2. Sorting houses: If houses are sorted, then as we move from house A to B (A < B), the nearest heater for house B cannot be the previous nearest heater for house A. Because both are sorted, we only move the pointers forward. We never "look back", that's why this approach is so efficient.

         A             B
-------- 8 ---------- 16 -------> // Houses
   ^           ^          ^
   a           b          c       // Heaters

Heaters a and b are the previous and next closest heaters for house A, as we move to house B, it's impossible for heater a to be the nearest heater for house B. Heater a is natually even further away from house B than heater b.

First we locate the next closest heater of houses[i]:

// Move to the closest next heatzers heaters[j] <= houses[i]
houses               7       10
heaters  1 2    5    7 
         j --------> j'

houses               7       10
heaters  1 2    5       8 
         j -----------> j'

Then the current j and previous position j - 1 of the heater can be the previous and next closest heater for the house.
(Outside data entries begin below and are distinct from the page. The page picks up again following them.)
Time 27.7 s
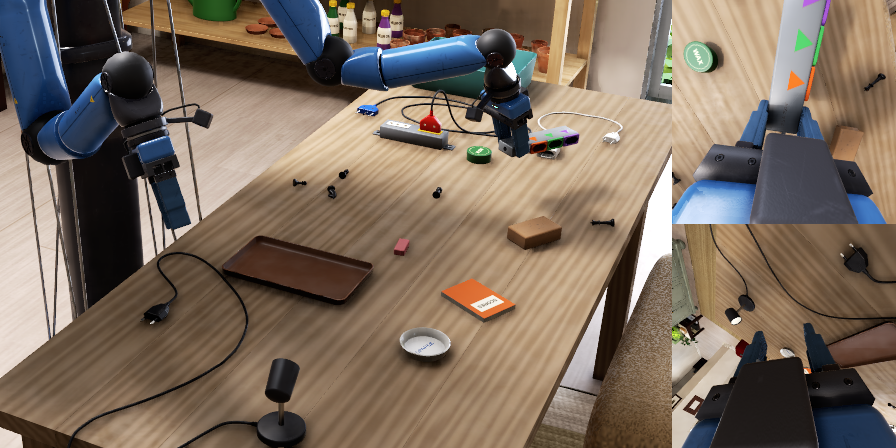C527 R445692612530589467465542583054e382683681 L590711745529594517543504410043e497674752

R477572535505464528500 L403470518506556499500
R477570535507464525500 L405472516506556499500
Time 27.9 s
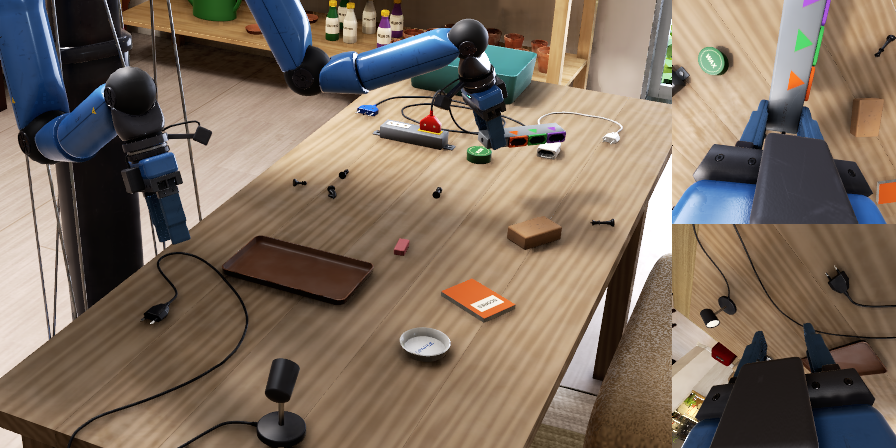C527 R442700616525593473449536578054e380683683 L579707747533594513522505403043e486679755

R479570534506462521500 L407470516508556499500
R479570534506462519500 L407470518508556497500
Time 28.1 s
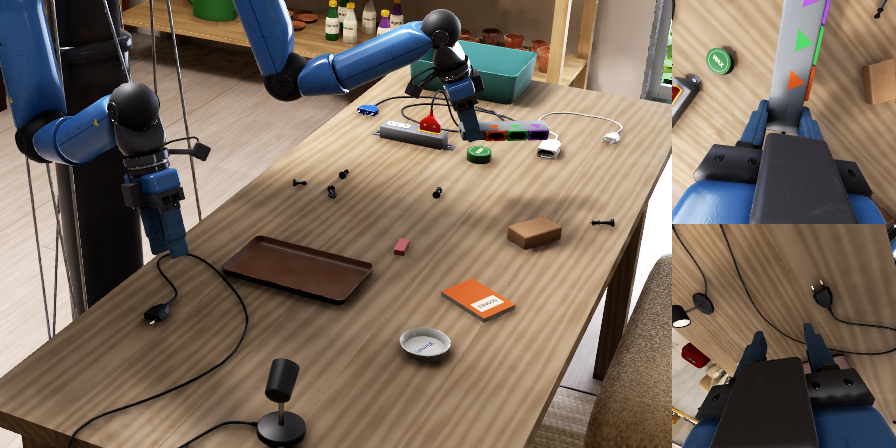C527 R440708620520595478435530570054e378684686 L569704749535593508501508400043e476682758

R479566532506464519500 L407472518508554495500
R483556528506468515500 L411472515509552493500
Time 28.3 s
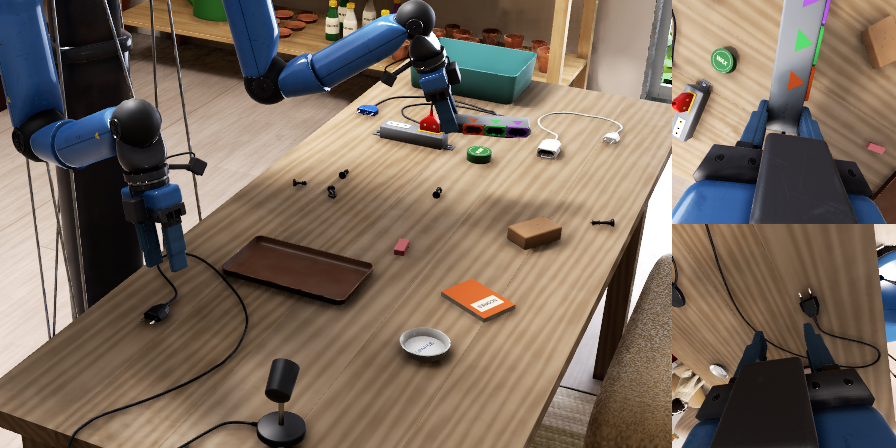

We calculate the minimum distance from the previous and next heaters, and update the answer.

houses              h1,      h2
                    i
heaters  * *    *       * 
                        j   (next heater)
                ^ 
                j - 1  (previous heater)

Please note that it's necessary to handle the two corner cases explicitly to avoid out of bound when accessing the heaters[j].

fun findRadius(houses: IntArray, heaters: IntArray): Int {
    val m = houses.size
    val n = heaters.size
    houses.sort()
    heaters.sort()

    var minRadius = 0
    var j = 0 // heater index
    for (i in 0 until m) {
        // We move to the closest "next" heater (e.g. house[i] <= heaters[j]).
        while (j < n && heaters[j] < houses[i]) j++

        // My mistake: This only locates the last heater that heaters[j] < house[i].
        // while (j + 1 < n && heaters[j + 1] <= houses[i]) j++

        val distance = if (j == 0) { // Corner case 1: (all houses) ... heaters[0]
            heaters.first() - houses[i]
        } else if (j == n) { // Corner case 2: (all heaters) ... houses[0]
            houses[i] - heaters.last()
        } else {
            // We do have previous and next heaters.
            val previousDistance = houses[i] - heaters[j - 1]
            val nextDistance = heaters[j] - houses[i]
            minOf(previousDistance, nextDistance)
        }
        minRadius = maxOf(minRadius, distance)
    }
    
    return minRadius
}

• Time Complexity: O(n * log n + m * log m + (m + n)) = O(n log n + m * log m) where n is the size of the heaters array and m is the size of the houses array:
  • O(n * log n) for sorting the heaters array.
  • O(m * log m) for sorting the houses array.
• Space Complexity: O(log n + log m) for sorting.